Realized we already had a bug for this
Depends on: 559687
Blocks: 572459
Summary: cookies.sqlite dominates io while restoring tabs → too much cookies.sqlite io
Attached patch part 1: add baseDomain column (obsolete) (deleted) — Splinter Review
So we can read in the columns that matter.
Assignee: nobody → dwitte
Status: NEW → ASSIGNED
Attachment #454661 - Flags: review?(sdwilsh)
Attached patch part 2: async read (obsolete) (deleted) — Splinter Review
Kick off an async read for the whole db on startup.
Attachment #454663 - Flags: review?(sdwilsh)
Attached patch part 3: sync read per domain (obsolete) (deleted) — Splinter Review
Do sync reads for base domains on demand.
Attachment #454664 - Flags: review?(sdwilsh)
Attached patch part 4: baseDomain index (obsolete) (deleted) — Splinter Review
Index on baseDomain so reading is actually fast.
Attachment #454665 - Flags: review?(sdwilsh)
Attached patch part 5: tests (deleted) — Splinter Review
Test reading in a large database, piece by piece.
Attachment #454666 - Flags: review?(sdwilsh)
Attached patch part 6: async RemoveAll (deleted) — Splinter Review
Since db ops are async, we really don't want to be doing synchronous ops at the same time. Doing so could block or fail. So, make RemoveAll() async.
Attachment #454668 - Flags: review?(sdwilsh)
taras: tryserver builds with these patches will be at http://ftp.mozilla.org/pub/mozilla.org/firefox/tryserver-builds/dwitte@mozilla.com-6ae7db6f7734/ in a couple hours.

Perf testing would be much appreciated :)
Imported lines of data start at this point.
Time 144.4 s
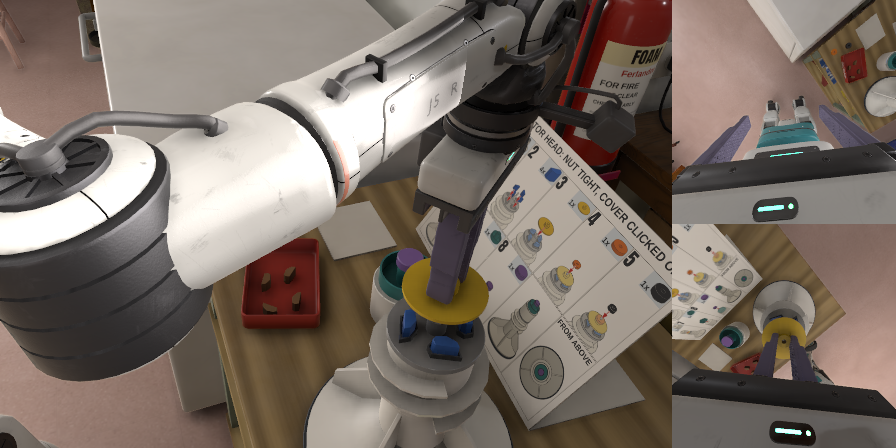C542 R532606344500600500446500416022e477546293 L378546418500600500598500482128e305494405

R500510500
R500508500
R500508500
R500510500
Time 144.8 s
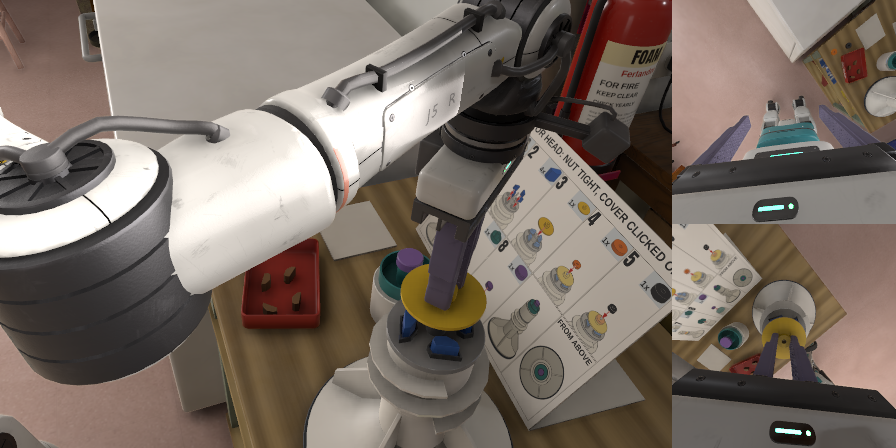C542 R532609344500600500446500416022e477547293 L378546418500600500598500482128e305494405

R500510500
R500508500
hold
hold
I'd recommend the following:
1) Start up the build with a profile with your large cookies.sqlite. This will migrate the schema of your file. This only happens once.
2) Start it with a few sessionrestore tabs. This should synchronously load in just the required cookies.
3) Start it to about:blank. This should cause no sync loads and should be the fastest.

Since the full async read is still happening in 2) and 3) you will probably see a lot of IO still. You could PR_Now() time nsCookieService::InitDB() and nsCookieService::EnsureReadDomain(), and nsCookieService::EnsureReadComplete() to be sure it doesn't get hit, to see what the cost of the handful of sync reads is. I'll see if I can get these numbers.
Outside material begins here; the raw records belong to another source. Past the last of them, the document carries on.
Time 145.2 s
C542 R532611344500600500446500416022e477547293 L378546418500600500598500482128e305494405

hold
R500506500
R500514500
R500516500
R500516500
Note that we could, in principle, arbitrarily delay the full async read to whenever it is optimal. At some point, the cost of doing sync reads for every pageload will outweigh the amortized cost of an eager async read, so we shouldn't delay it indefinitely. But this point might not be at startup. Perhaps delayed-startup, or even later... we can tune it later. If you want to figure out what that point should be, that would be appreciated :)
Attached patch part 1: add baseDomain column (deleted) — Splinter Review
Attachment #454661 - Attachment is obsolete: true
Attachment #455018 - Flags: review?(sdwilsh)
Attachment #454661 - Flags: review?(sdwilsh)
Attached patch part 2: async read (deleted) — Splinter Review
Attachment #454663 - Attachment is obsolete: true
Attachment #455019 - Flags: review?(sdwilsh)
Attachment #454663 - Flags: review?(sdwilsh)
Attached patch part 3: sync read per domain (deleted) — Splinter Review
Attachment #454664 - Attachment is obsolete: true
Attachment #455020 - Flags: review?(sdwilsh)
Attachment #454664 - Flags: review?(sdwilsh)
Attached patch part 4: baseDomain index (deleted) — Splinter Review
Attachment #454665 - Attachment is obsolete: true
Attachment #455021 - Flags: review?(sdwilsh)
Attachment #454665 - Flags: review?(sdwilsh)
Some numbers:

On a typical startup (restoring many tabs), I see a handful (< 5) sync reads for their respective domains. These reads take around 1-2ms without index, 50-200us with index. So the index is useful.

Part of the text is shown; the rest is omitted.